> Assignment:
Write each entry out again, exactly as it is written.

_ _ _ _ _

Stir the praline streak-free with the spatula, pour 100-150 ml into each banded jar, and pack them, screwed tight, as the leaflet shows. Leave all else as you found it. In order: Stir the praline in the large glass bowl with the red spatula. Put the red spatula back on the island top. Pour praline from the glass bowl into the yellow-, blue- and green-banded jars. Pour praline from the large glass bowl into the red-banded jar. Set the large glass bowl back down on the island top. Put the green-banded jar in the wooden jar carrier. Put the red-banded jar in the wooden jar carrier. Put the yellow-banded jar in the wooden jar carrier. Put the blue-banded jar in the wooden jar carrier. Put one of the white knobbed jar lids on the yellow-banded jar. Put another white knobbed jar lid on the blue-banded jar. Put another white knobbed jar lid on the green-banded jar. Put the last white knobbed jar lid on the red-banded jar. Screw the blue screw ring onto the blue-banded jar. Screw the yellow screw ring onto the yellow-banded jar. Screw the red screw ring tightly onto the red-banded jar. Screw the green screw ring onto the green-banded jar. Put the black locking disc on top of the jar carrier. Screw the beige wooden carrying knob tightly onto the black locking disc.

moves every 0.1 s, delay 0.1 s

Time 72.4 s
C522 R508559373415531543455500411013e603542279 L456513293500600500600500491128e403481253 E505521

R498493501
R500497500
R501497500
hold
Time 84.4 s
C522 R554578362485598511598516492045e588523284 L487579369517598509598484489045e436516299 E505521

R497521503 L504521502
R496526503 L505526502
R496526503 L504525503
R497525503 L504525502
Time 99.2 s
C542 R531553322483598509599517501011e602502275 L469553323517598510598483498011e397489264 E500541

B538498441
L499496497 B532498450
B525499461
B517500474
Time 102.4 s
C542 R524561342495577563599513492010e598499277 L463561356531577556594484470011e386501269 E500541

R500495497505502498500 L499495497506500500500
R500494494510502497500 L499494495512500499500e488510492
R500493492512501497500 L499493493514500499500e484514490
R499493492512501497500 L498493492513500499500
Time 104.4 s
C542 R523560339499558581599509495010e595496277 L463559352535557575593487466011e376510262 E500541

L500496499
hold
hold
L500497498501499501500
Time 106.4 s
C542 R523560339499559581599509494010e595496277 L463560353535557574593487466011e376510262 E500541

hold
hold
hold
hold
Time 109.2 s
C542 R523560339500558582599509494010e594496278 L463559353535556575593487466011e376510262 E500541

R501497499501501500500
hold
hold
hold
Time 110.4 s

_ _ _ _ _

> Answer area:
Stir the praline streak-free with the spatula, pour 100-150 ml into each banded jar, and pack them, screwed tight, as the leaflet shows. Leave all else as you found it. In order: Stir the praline in the large glass bowl with the red spatula. Put the red spatula back on the island top. Pour praline from the glass bowl into the yellow-, blue- and green-banded jars. Pour praline from the large glass bowl into the red-banded jar. Set the large glass bowl back down on the island top. Put the green-banded jar in the wooden jar carrier. Put the red-banded jar in the wooden jar carrier. Put the yellow-banded jar in the wooden jar carrier. Put the blue-banded jar in the wooden jar carrier. Put one of the white knobbed jar lids on the yellow-banded jar. Put another white knobbed jar lid on the blue-banded jar. Put another white knobbed jar lid on the green-banded jar. Put the last white knobbed jar lid on the red-banded jar. Screw the blue screw ring onto the blue-banded jar. Screw the yellow screw ring onto the yellow-banded jar. Screw the red screw ring tightly onto the red-banded jar. Screw the green screw ring onto the green-banded jar. Put the black locking disc on top of the jar carrier. Screw the beige wooden carrying knob tightly onto the black locking disc.

moves every 0.1 s, delay 0.1 s

Time 72.4 s
C522 R508559373415531543455500411013e603542279 L456513293500600500600500491128e403481253 E505521

R498493501
R500497500
R501497500
hold
Time 84.4 s
C522 R554578362485598511598516492045e588523284 L487579369517598509598484489045e436516299 E505521

R497521503 L504521502
R496526503 L505526502
R496526503 L504525503
R497525503 L504525502
Time 99.2 s
C542 R531553322483598509599517501011e602502275 L469553323517598510598483498011e397489264 E500541

B538498441
L499496497 B532498450
B525499461
B517500474
Time 102.4 s
C542 R524561342495577563599513492010e598499277 L463561356531577556594484470011e386501269 E500541

R500495497505502498500 L499495497506500500500
R500494494510502497500 L499494495512500499500e488510492
R500493492512501497500 L499493493514500499500e484514490
R499493492512501497500 L498493492513500499500
Time 104.4 s
C542 R523560339499558581599509495010e595496277 L463559352535557575593487466011e376510262 E500541

L500496499
hold
hold
L500497498501499501500
Time 106.4 s
C542 R523560339499559581599509494010e595496277 L463560353535557574593487466011e376510262 E500541

hold
hold
hold
hold
Time 109.2 s
C542 R523560339500558582599509494010e594496278 L463559353535556575593487466011e376510262 E500541

R501497499501501500500
hold
hold
hold
Time 110.4 s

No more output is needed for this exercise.